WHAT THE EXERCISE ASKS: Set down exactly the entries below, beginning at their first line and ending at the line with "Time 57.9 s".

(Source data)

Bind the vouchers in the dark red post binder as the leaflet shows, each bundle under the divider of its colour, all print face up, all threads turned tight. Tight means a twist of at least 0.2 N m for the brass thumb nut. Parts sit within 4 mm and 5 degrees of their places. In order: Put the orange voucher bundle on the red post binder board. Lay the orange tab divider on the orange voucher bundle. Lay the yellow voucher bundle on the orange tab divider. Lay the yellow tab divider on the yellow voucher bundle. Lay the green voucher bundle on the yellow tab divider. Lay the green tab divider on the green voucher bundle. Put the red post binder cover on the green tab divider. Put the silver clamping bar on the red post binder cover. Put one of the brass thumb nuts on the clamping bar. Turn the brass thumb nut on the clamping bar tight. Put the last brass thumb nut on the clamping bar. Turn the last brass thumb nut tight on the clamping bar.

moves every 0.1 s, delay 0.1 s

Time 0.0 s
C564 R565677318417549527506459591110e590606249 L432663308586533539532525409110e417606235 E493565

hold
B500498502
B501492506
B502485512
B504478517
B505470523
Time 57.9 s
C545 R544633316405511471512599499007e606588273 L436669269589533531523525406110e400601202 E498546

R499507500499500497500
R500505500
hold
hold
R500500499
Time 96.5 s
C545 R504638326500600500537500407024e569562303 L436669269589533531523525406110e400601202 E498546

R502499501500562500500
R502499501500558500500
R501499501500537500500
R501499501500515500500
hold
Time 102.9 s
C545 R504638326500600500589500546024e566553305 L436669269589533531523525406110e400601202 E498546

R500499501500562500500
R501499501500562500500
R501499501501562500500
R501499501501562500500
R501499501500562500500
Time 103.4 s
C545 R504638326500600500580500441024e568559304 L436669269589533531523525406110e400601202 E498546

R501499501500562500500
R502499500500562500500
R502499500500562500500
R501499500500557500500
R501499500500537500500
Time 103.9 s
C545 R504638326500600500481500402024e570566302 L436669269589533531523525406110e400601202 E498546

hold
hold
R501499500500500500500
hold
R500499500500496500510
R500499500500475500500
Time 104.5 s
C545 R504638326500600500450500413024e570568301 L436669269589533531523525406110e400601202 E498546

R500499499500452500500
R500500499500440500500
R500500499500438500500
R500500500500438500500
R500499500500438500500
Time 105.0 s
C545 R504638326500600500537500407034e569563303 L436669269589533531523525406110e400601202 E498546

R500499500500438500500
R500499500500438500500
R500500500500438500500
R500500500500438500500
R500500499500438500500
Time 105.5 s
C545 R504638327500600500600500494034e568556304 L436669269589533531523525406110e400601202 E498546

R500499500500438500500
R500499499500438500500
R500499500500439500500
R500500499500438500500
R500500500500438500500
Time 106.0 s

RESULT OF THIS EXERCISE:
Bind the vouchers in the dark red post binder as the leaflet shows, each bundle under the divider of its colour, all print face up, all threads turned tight. Tight means a twist of at least 0.2 N m for the brass thumb nut. Parts sit within 4 mm and 5 degrees of their places. In order: Put the orange voucher bundle on the red post binder board. Lay the orange tab divider on the orange voucher bundle. Lay the yellow voucher bundle on the orange tab divider. Lay the yellow tab divider on the yellow voucher bundle. Lay the green voucher bundle on the yellow tab divider. Lay the green tab divider on the green voucher bundle. Put the red post binder cover on the green tab divider. Put the silver clamping bar on the red post binder cover. Put one of the brass thumb nuts on the clamping bar. Turn the brass thumb nut on the clamping bar tight. Put the last brass thumb nut on the clamping bar. Turn the last brass thumb nut tight on the clamping bar.

moves every 0.1 s, delay 0.1 s

Time 0.0 s
C564 R565677318417549527506459591110e590606249 L432663308586533539532525409110e417606235 E493565

hold
B500498502
B501492506
B502485512
B504478517
B505470523
Time 57.9 s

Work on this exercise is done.